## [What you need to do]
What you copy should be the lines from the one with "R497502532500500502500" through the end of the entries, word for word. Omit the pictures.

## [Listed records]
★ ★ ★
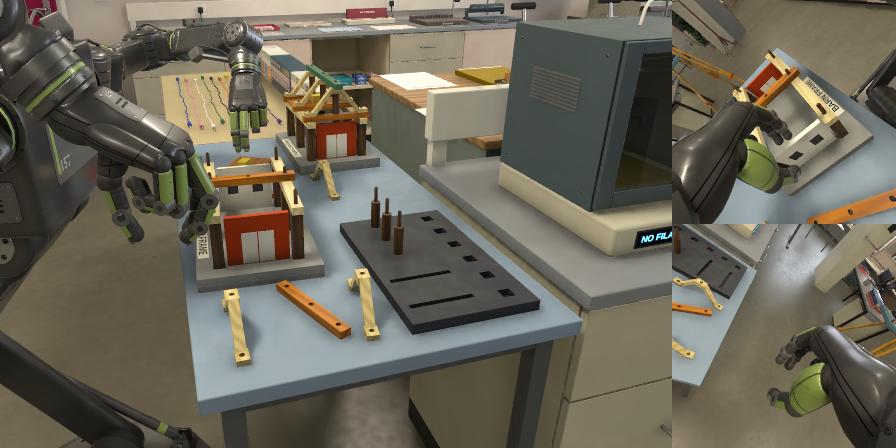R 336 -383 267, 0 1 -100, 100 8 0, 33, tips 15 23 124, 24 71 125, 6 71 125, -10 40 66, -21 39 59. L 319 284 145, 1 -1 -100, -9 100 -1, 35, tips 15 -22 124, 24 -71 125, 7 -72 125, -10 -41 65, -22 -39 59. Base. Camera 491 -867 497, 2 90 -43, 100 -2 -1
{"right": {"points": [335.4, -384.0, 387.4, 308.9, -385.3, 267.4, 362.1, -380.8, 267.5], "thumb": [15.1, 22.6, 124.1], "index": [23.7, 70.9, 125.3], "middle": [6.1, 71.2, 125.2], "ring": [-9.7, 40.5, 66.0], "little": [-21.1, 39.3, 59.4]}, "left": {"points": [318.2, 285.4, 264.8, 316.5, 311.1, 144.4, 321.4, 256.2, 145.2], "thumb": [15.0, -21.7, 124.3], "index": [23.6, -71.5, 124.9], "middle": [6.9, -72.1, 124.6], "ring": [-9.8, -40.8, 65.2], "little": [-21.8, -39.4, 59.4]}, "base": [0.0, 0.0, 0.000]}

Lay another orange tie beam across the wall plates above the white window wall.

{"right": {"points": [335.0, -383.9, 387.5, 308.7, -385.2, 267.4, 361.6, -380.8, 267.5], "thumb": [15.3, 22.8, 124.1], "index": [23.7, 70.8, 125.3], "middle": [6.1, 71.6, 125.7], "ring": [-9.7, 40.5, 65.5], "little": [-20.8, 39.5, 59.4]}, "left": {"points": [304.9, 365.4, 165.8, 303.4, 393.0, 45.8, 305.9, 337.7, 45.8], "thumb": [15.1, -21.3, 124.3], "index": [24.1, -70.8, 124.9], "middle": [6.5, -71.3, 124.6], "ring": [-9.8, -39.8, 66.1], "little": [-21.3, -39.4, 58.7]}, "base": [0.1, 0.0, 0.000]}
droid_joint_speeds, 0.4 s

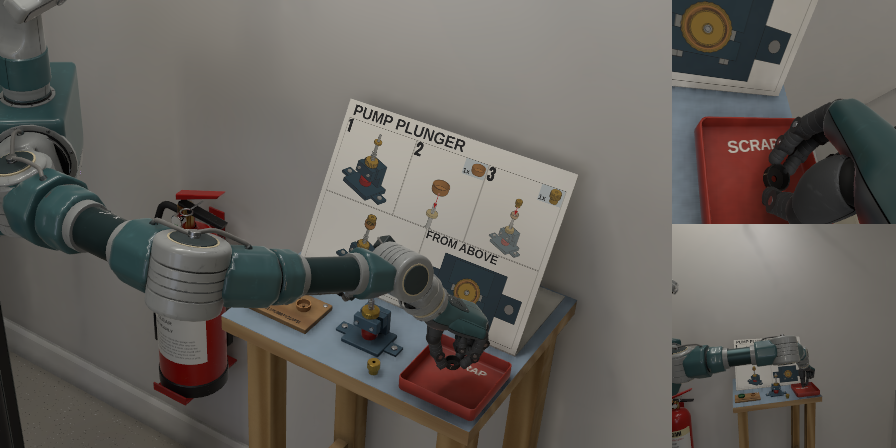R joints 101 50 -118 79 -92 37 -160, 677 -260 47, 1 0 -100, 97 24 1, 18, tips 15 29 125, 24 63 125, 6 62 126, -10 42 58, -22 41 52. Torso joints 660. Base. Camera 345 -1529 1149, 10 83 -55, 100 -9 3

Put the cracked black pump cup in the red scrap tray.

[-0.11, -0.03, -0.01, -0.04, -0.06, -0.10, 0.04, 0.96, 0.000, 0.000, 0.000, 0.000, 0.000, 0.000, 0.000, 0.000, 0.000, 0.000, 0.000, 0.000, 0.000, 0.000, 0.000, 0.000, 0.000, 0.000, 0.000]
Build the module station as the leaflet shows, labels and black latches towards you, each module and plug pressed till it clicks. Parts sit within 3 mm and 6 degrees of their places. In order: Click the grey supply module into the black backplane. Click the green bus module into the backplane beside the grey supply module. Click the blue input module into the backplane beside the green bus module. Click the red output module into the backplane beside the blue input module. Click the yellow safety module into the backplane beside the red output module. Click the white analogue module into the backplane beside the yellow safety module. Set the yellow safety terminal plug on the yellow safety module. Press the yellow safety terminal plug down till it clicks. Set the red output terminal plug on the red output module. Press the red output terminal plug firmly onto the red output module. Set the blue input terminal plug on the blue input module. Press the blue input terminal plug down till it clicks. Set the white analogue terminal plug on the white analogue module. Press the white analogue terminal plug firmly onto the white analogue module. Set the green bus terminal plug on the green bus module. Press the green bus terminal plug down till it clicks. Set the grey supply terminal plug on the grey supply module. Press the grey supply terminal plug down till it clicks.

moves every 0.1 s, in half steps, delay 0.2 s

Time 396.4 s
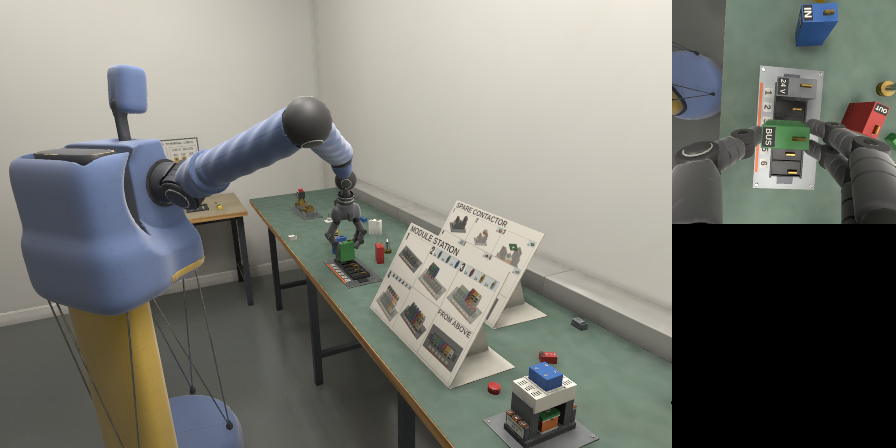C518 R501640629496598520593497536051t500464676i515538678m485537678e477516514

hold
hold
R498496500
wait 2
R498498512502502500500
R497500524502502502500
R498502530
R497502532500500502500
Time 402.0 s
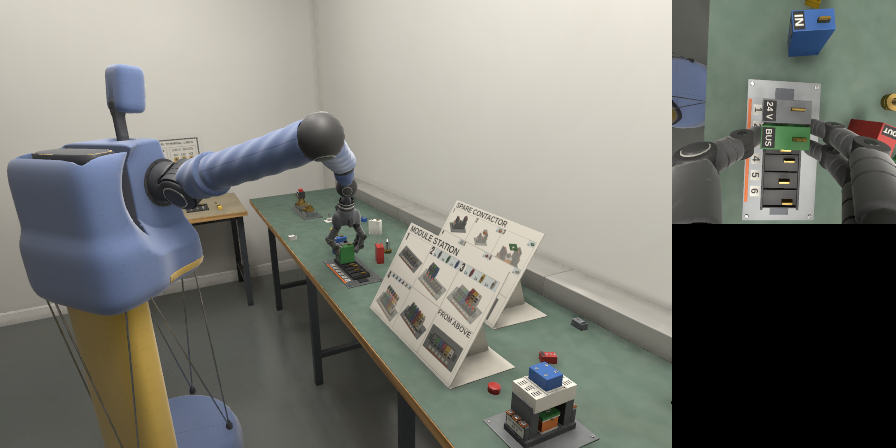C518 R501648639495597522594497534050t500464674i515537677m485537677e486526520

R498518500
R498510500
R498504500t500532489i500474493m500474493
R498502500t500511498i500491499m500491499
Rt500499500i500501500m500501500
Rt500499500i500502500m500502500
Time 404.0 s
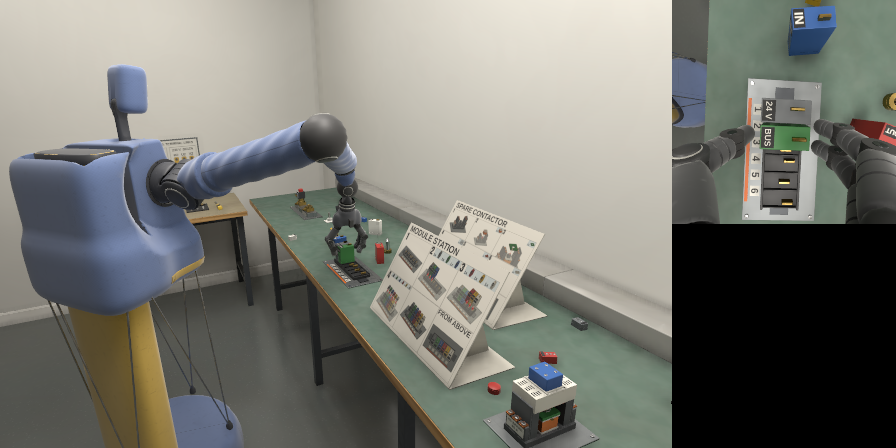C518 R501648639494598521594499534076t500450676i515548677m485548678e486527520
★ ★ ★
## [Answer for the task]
R497502532500500502500
Time 402.0 s
C518 R501648639495597522594497534050t500464674i515537677m485537677e486526520

R498518500
R498510500
R498504500t500532489i500474493m500474493
R498502500t500511498i500491499m500491499
Rt500499500i500501500m500501500
Rt500499500i500502500m500502500
Time 404.0 s
C518 R501648639494598521594499534076t500450676i515548677m485548678e486527520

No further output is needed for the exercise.